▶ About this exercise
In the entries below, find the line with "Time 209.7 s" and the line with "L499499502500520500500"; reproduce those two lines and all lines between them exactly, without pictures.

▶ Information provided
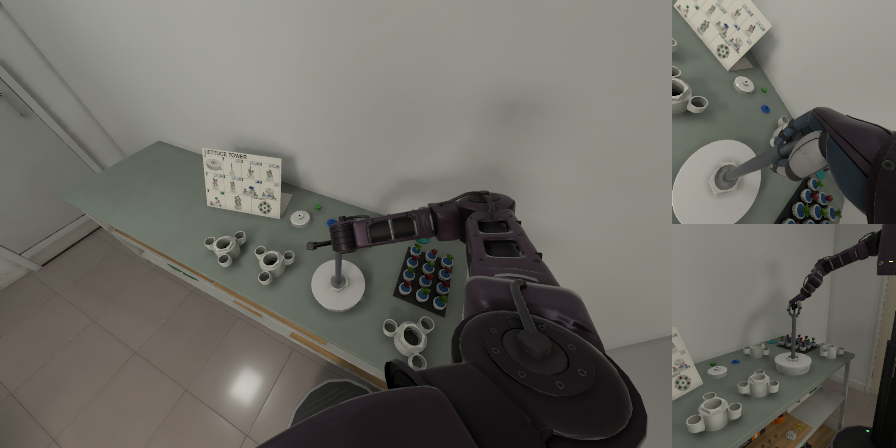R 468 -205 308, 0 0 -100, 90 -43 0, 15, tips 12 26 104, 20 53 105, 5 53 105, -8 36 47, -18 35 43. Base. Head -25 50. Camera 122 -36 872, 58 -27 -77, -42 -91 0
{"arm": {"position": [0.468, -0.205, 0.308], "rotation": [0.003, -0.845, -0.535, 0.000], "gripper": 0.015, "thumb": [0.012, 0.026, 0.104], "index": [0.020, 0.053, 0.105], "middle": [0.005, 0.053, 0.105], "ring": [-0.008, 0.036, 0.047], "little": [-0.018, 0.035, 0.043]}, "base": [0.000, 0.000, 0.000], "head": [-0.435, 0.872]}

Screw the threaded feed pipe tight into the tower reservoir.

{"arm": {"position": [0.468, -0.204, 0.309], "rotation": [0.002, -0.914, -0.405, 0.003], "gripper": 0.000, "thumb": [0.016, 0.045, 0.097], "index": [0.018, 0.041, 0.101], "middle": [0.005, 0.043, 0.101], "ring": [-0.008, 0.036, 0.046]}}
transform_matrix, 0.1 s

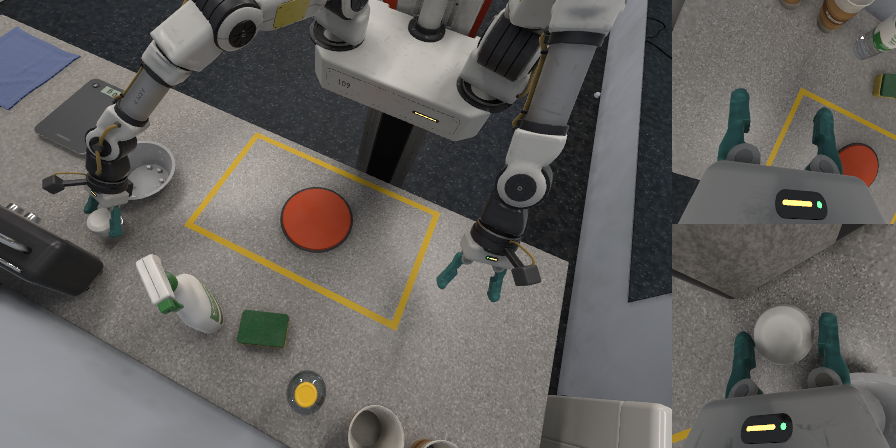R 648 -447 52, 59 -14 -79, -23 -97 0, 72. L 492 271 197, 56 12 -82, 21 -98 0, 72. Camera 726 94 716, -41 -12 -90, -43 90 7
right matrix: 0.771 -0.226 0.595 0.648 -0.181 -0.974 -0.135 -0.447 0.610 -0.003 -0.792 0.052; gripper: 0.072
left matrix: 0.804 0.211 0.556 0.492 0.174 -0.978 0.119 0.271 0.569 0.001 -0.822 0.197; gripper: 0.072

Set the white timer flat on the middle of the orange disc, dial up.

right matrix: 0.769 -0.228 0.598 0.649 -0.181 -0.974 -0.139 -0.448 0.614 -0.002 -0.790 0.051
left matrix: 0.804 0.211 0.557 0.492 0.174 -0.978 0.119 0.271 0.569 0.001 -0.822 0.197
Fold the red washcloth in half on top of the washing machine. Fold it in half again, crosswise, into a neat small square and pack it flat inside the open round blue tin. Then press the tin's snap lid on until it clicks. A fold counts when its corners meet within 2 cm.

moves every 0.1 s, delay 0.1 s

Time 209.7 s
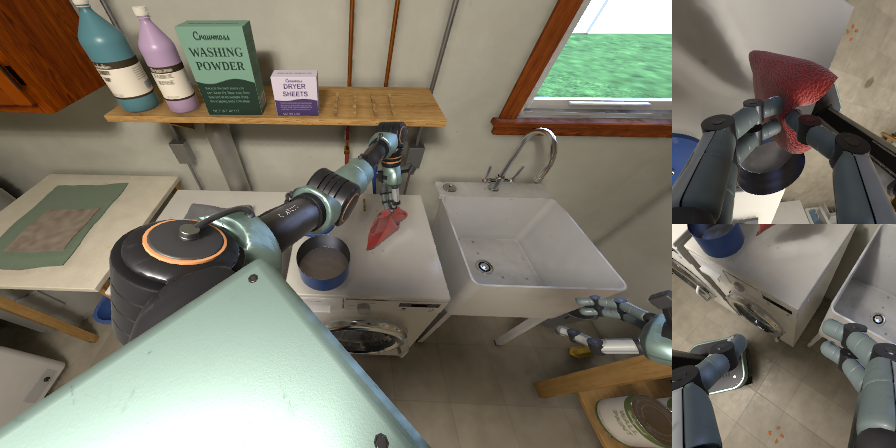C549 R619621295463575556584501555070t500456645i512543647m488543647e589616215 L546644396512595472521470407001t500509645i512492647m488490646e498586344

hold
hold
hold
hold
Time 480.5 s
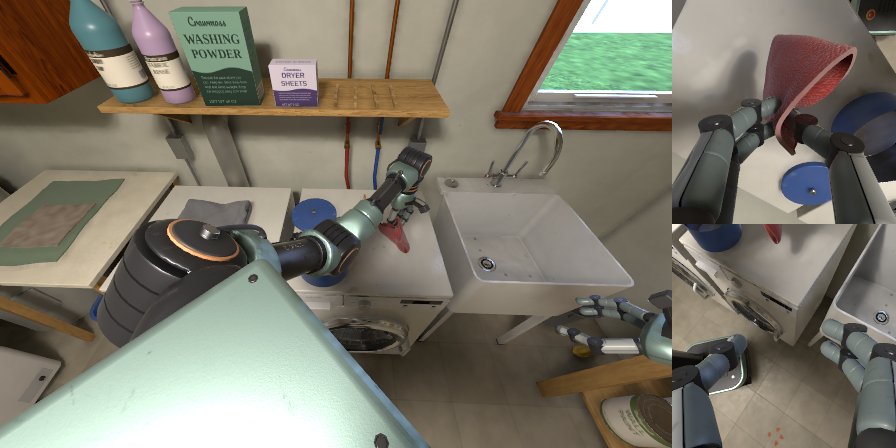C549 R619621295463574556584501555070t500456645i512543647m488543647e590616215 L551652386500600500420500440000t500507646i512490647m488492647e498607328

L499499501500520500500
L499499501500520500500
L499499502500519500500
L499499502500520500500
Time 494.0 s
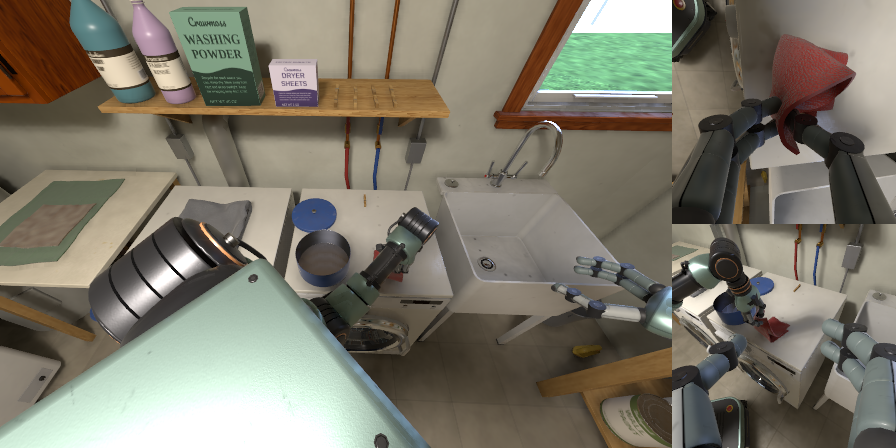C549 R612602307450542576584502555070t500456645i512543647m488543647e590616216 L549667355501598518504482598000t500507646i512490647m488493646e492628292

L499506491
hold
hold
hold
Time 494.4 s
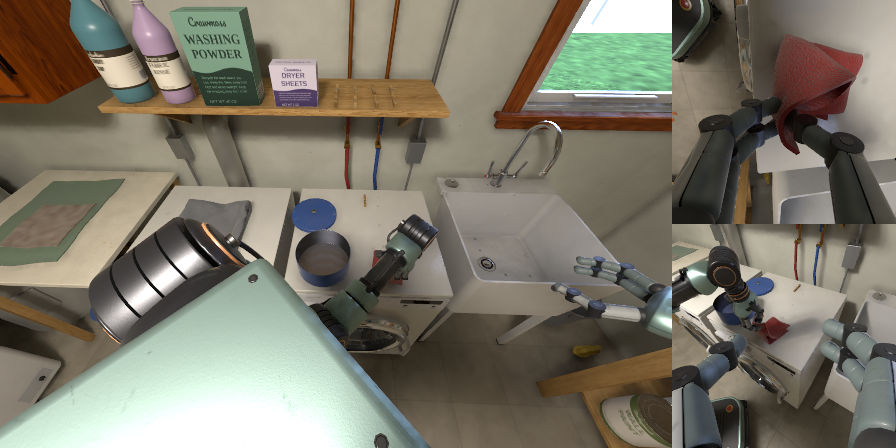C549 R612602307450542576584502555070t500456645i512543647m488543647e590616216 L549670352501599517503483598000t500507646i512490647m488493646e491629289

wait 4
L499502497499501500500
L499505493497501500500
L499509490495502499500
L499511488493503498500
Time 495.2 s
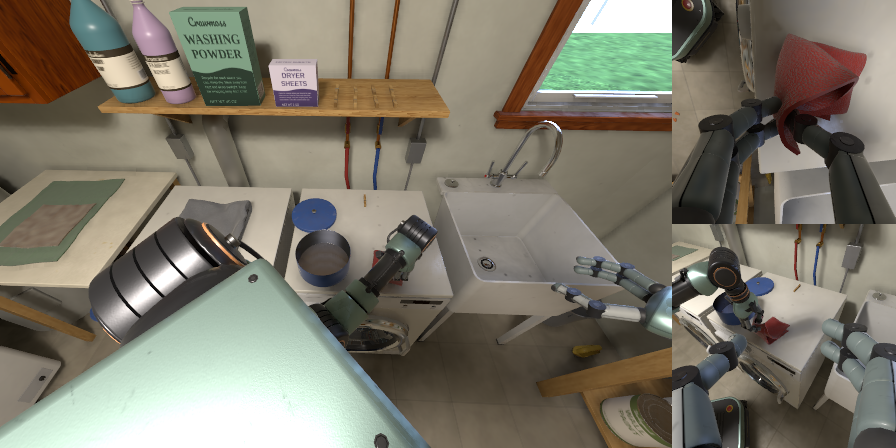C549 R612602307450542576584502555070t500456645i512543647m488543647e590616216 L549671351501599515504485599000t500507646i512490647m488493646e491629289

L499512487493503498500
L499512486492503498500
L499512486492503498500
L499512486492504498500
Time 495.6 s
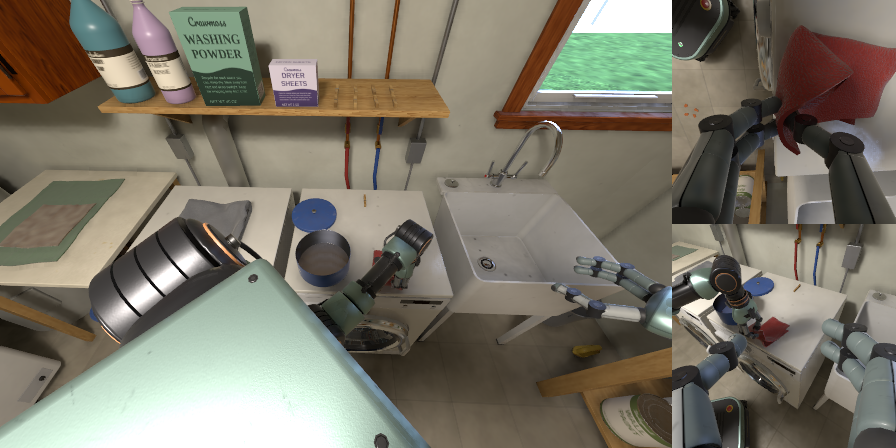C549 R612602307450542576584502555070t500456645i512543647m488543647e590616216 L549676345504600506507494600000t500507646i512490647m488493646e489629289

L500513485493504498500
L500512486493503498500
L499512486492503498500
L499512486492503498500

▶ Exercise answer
Time 209.7 s
C549 R619621295463575556584501555070t500456645i512543647m488543647e589616215 L546644396512595472521470407001t500509645i512492647m488490646e498586344

hold
hold
hold
hold
Time 480.5 s
C549 R619621295463574556584501555070t500456645i512543647m488543647e590616215 L551652386500600500420500440000t500507646i512490647m488492647e498607328

L499499501500520500500
L499499501500520500500
L499499502500519500500
L499499502500520500500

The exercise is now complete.